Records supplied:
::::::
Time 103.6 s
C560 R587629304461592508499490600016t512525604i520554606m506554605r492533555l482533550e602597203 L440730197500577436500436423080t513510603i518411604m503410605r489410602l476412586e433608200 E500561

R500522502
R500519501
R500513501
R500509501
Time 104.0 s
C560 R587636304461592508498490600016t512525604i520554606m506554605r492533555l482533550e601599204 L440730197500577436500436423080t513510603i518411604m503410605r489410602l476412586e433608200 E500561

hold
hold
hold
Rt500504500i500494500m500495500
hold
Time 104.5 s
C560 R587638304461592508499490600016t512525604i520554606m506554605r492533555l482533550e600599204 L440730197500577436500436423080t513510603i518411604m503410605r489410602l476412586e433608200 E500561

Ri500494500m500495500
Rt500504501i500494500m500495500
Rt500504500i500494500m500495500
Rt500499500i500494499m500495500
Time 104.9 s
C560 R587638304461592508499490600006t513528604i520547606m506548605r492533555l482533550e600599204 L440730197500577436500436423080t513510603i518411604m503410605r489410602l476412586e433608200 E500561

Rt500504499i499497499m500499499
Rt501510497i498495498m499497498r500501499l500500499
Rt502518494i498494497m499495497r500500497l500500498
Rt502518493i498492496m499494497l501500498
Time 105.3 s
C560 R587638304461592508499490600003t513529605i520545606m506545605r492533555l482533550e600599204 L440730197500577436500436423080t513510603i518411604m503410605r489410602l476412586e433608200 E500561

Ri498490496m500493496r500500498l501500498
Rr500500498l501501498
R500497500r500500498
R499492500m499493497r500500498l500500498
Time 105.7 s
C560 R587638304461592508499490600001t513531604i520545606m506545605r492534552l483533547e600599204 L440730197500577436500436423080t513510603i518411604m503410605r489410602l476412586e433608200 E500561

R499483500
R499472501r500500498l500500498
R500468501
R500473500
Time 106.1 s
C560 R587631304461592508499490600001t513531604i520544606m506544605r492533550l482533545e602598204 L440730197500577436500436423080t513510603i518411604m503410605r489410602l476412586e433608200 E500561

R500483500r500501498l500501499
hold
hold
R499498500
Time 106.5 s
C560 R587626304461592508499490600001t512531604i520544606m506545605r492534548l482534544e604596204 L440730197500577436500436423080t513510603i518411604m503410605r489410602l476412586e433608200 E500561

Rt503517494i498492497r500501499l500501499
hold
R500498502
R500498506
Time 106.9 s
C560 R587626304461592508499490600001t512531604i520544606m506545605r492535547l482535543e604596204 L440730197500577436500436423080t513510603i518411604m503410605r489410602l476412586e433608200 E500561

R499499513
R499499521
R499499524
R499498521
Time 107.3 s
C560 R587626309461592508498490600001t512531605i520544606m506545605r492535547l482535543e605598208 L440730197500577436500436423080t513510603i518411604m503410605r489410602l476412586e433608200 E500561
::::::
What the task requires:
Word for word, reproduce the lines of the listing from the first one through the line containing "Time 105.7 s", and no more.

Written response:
Time 103.6 s
C560 R587629304461592508499490600016t512525604i520554606m506554605r492533555l482533550e602597203 L440730197500577436500436423080t513510603i518411604m503410605r489410602l476412586e433608200 E500561

R500522502
R500519501
R500513501
R500509501
Time 104.0 s
C560 R587636304461592508498490600016t512525604i520554606m506554605r492533555l482533550e601599204 L440730197500577436500436423080t513510603i518411604m503410605r489410602l476412586e433608200 E500561

hold
hold
hold
Rt500504500i500494500m500495500
hold
Time 104.5 s
C560 R587638304461592508499490600016t512525604i520554606m506554605r492533555l482533550e600599204 L440730197500577436500436423080t513510603i518411604m503410605r489410602l476412586e433608200 E500561

Ri500494500m500495500
Rt500504501i500494500m500495500
Rt500504500i500494500m500495500
Rt500499500i500494499m500495500
Time 104.9 s
C560 R587638304461592508499490600006t513528604i520547606m506548605r492533555l482533550e600599204 L440730197500577436500436423080t513510603i518411604m503410605r489410602l476412586e433608200 E500561

Rt500504499i499497499m500499499
Rt501510497i498495498m499497498r500501499l500500499
Rt502518494i498494497m499495497r500500497l500500498
Rt502518493i498492496m499494497l501500498
Time 105.3 s
C560 R587638304461592508499490600003t513529605i520545606m506545605r492533555l482533550e600599204 L440730197500577436500436423080t513510603i518411604m503410605r489410602l476412586e433608200 E500561

Ri498490496m500493496r500500498l501500498
Rr500500498l501501498
R500497500r500500498
R499492500m499493497r500500498l500500498
Time 105.7 s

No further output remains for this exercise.